2023

Laboratórios de Bioinformática

Nome: Laboratórios de Bioinformática
Cód.: QUI13551M
3 ECTS
Duração: 15 semanas/78 horas
Área Científica: Bioquímica

Língua(s) de lecionação: Português
Língua(s) de apoio tutorial: Português, Inglês
Regime de Frequência: Presencial

Objetivos de Desenvolvimento Sustentável

Objetivos de Aprendizagem

1.Conhecer, compreender e dar valor aos conceitos de genómica estrutural e funcional; às tecnologias da informação para organizar, analisar e distribuir informação Bioquímica;
2.Capacitar para utilizar a tecnologia da informação na organização, análise e distribuição de informação bioquímica, tendo em vista responder a problemas complexos da vida;
3.Delinear e executar em equipa a exploração dos recursos bioinformáticos para conhecer sequências de nucleótidos e de aminoácidos, domínios e estrutura de proteínas;
4.Avaliação critica dos resultados obtidos pela análise automática e em larga escala de informação bioquímica.

Conteúdos Programáticos

1.Perspectiva histórica da Bioinformática.
2.Bases de dados e SRS.
3. Algoritmos para alinhamento de sequências.
4.Pesquisa de sequências. Motivos, perfis e domínios.
5.Servidores e ferramentas para análise de genomas.
6. Identificação de genes e de sequências reguladoras.
7.Análise de biochips.
8. Análise filogenética.
9.Genoma e cancro, do genótipo ao fenótipo.
10.Estrutura tridimensional das proteínas. Alinhamentos mono e tridimensionais.
11.Bases de dados estruturais. O Protein Data Bank. O formato de ficheiro tipo .pdb.
12.Modelling de proteínas por homologia. Modelling por homologia baseado na Web.

Métodos de Ensino

As aulas decorrerão em laboratórios de informática envolvendo a utilização de i) bases de dados; ii) software para análise de sequências de nucleótidos e de aminoácidos, tendo em vista obter informação bioquímica que contribuirá para i) elaborar em equipa relatórios de protocolos práticos parciais e de dificuldade progressiva, bem como para ii) elaborar projeto escrito individual que equacione e resolva um problema bioquímico de natureza abrangente.
Modalidade de avaliação: contínua, por escalas.
Ponderação na classificação final:
i) Sucesso na resolução dos exercícios propostos nos protocolos cedidos pelo docente (30%);
ii) Apresentação e discussão oral dos resultados (20%);
iii) Projeto escrito (25%);
iv) Apresentação/discussão oral do projecto (25%).

Bibliografia

Choudhuri, S. (2018) – Bioinformatics for Beginners: Genes, Genomes, Molecular Evolution, Databases and Analytical Tools, Elsevier, New York.

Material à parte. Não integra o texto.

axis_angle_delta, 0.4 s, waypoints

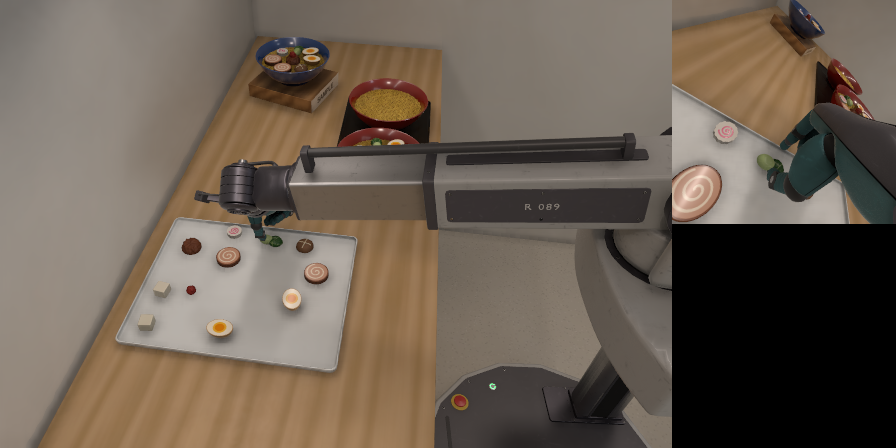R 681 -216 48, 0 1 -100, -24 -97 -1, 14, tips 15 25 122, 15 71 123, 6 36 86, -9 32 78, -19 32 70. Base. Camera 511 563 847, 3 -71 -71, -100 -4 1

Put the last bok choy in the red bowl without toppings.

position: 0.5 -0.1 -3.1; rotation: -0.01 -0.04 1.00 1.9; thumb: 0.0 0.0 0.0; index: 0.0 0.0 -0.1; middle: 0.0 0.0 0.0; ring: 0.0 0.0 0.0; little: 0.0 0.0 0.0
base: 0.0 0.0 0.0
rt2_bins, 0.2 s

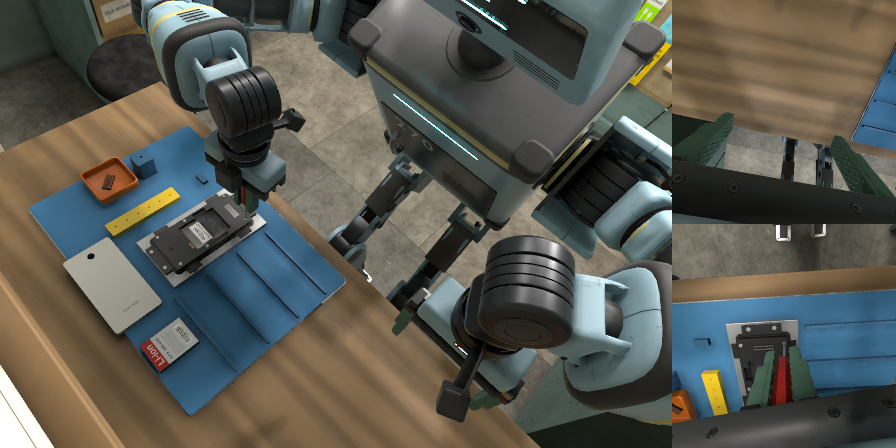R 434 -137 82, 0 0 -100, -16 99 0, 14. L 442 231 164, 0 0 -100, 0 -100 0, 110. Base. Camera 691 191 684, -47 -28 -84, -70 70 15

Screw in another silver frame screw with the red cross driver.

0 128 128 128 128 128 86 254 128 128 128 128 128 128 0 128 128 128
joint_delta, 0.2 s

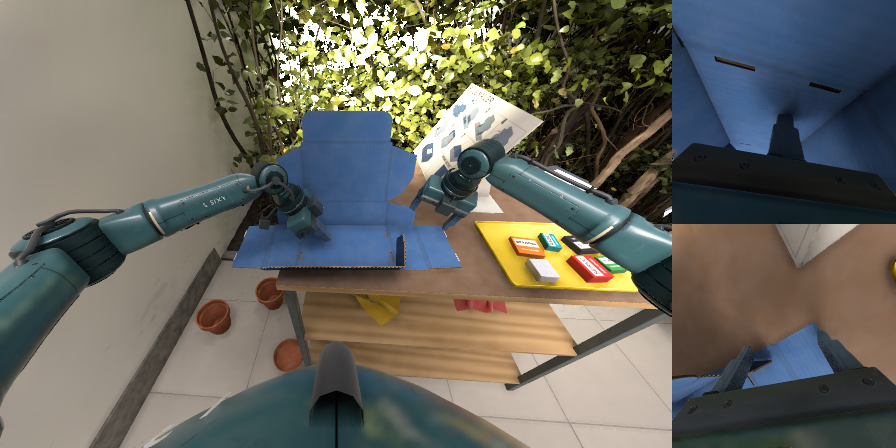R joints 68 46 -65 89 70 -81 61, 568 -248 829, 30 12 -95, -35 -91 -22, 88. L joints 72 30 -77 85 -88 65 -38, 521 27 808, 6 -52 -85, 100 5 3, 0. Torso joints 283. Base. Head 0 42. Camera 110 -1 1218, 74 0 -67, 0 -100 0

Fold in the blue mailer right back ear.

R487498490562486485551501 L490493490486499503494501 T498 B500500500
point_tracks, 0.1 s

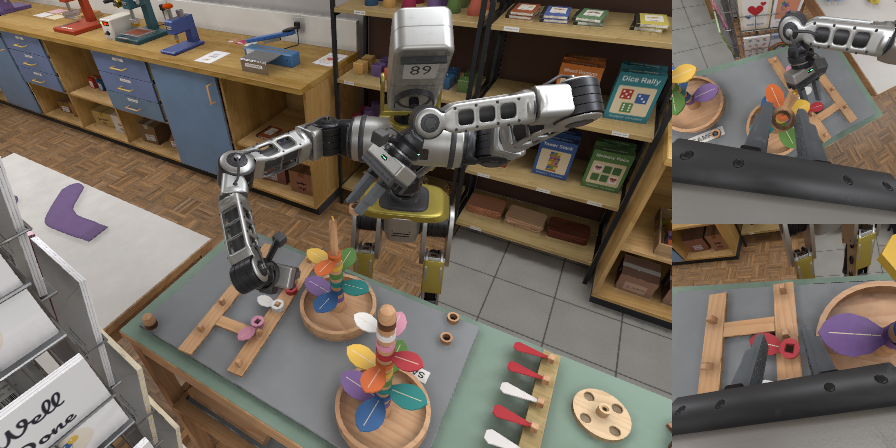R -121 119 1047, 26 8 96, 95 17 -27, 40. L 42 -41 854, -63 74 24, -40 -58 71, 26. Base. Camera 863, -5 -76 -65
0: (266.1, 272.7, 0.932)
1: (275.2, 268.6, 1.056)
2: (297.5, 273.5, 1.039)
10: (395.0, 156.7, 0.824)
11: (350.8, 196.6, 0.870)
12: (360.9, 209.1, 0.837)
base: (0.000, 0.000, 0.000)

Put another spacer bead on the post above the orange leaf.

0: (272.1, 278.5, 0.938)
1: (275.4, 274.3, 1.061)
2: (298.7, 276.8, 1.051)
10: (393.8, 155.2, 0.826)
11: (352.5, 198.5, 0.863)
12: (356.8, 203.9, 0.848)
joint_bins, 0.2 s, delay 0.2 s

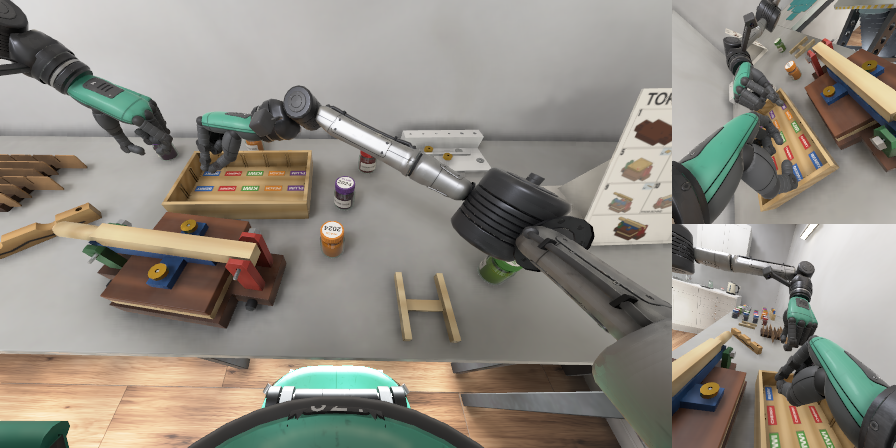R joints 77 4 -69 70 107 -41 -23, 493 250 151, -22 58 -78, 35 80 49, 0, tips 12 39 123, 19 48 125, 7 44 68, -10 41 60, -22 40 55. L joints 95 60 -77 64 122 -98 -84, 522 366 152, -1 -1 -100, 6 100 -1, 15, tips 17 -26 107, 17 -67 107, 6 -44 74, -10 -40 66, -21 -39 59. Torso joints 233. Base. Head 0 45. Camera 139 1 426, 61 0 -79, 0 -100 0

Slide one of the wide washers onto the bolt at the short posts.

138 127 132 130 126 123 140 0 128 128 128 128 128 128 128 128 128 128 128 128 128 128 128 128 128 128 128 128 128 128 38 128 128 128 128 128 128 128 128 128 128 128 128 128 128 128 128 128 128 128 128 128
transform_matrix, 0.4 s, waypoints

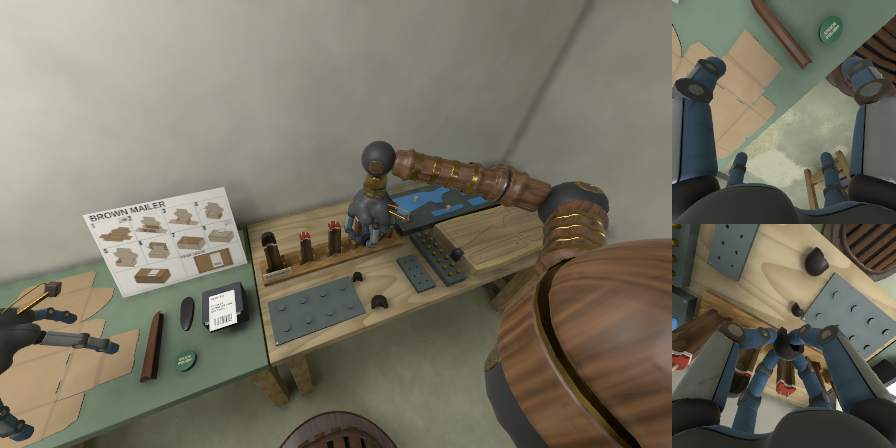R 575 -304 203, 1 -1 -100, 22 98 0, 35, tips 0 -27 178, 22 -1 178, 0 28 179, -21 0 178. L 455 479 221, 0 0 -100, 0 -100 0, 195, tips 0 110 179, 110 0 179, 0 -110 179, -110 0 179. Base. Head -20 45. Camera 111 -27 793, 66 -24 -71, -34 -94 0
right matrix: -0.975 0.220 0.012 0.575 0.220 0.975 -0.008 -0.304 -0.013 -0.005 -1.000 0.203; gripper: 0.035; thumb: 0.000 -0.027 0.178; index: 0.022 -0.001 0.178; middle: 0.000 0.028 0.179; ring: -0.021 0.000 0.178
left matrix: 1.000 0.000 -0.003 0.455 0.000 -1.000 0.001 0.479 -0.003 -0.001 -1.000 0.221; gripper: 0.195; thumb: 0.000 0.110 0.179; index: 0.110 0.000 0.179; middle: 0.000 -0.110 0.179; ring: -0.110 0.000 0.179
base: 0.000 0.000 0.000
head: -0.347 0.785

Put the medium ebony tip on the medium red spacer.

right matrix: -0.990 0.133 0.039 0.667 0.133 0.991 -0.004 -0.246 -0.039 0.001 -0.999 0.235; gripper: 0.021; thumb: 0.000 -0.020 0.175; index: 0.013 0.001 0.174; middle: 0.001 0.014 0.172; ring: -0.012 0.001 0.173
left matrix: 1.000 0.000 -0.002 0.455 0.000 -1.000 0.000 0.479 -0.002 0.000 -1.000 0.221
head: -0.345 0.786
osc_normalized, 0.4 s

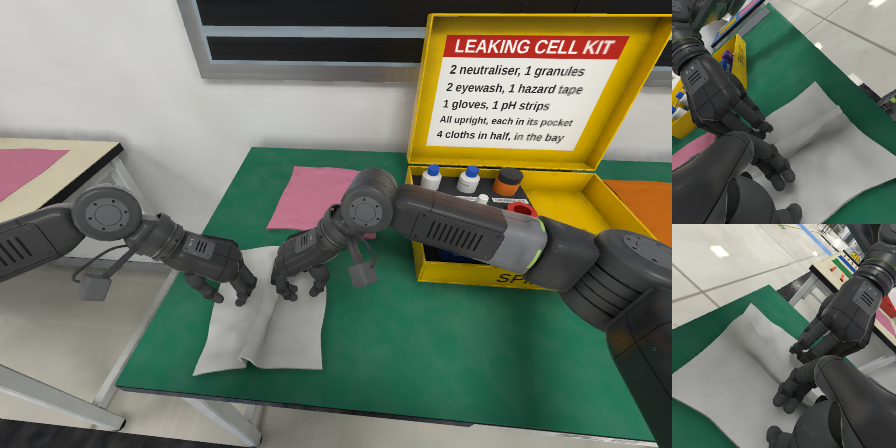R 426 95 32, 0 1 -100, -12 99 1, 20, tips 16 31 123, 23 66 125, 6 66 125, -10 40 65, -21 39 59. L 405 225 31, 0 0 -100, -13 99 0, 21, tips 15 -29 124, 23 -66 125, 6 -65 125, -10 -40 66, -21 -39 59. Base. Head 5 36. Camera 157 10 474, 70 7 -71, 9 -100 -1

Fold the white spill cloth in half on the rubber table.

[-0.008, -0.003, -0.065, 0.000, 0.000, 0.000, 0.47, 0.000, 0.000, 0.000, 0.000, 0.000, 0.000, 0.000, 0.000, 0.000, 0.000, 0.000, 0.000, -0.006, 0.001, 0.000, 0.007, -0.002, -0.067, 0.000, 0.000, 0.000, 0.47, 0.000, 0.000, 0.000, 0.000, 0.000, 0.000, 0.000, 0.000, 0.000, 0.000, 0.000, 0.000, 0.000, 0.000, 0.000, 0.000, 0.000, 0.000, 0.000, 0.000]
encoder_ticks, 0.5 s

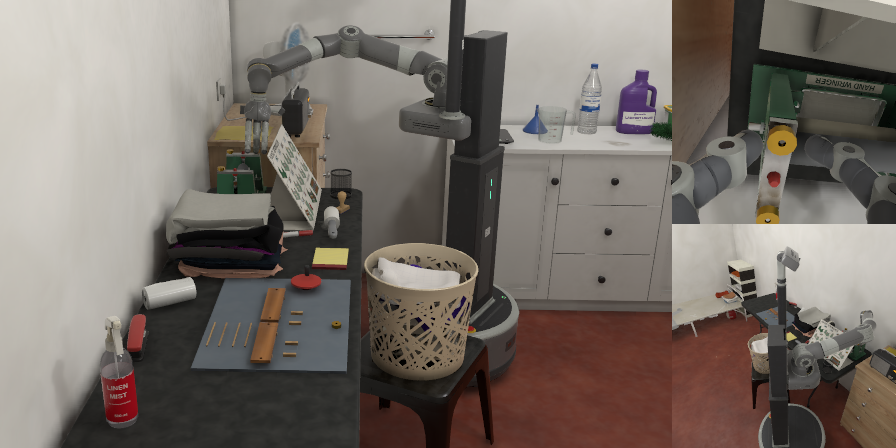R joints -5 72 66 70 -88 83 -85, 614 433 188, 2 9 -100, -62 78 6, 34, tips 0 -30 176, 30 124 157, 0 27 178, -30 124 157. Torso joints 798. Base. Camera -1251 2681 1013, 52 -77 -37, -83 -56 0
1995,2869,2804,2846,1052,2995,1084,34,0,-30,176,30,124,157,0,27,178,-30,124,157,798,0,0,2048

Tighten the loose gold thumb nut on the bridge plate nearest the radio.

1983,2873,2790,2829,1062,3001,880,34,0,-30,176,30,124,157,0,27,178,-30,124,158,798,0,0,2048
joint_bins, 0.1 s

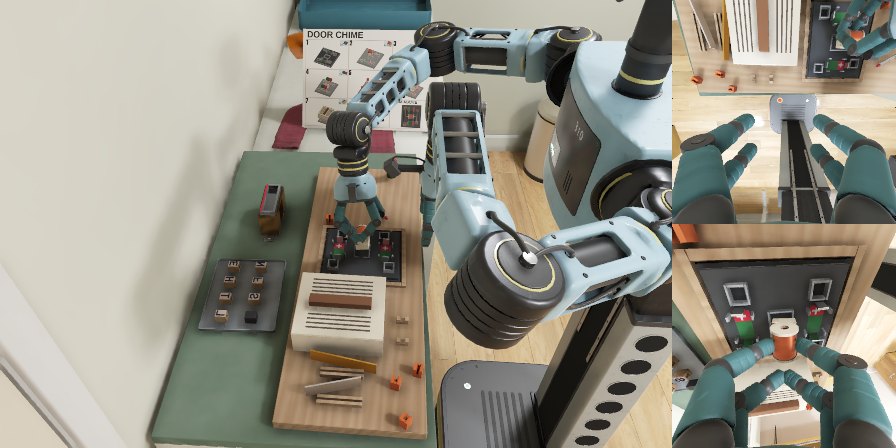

Baxevanis, A.D. & Ouellete, B.F.F. (2005) – A practical Guide to the Analysis of Genes and Proteins, 3rd edition, Cold Spring Harbor, New York.

Mount, D.W. (2004) – Bioinformatics: Sequence and Genome Analysis, 2nd edition, Cold Spring Harbor, New York.

Tamar, S. (2002) – Molecular Modeling and Simulation, Spring-Verlag, New York.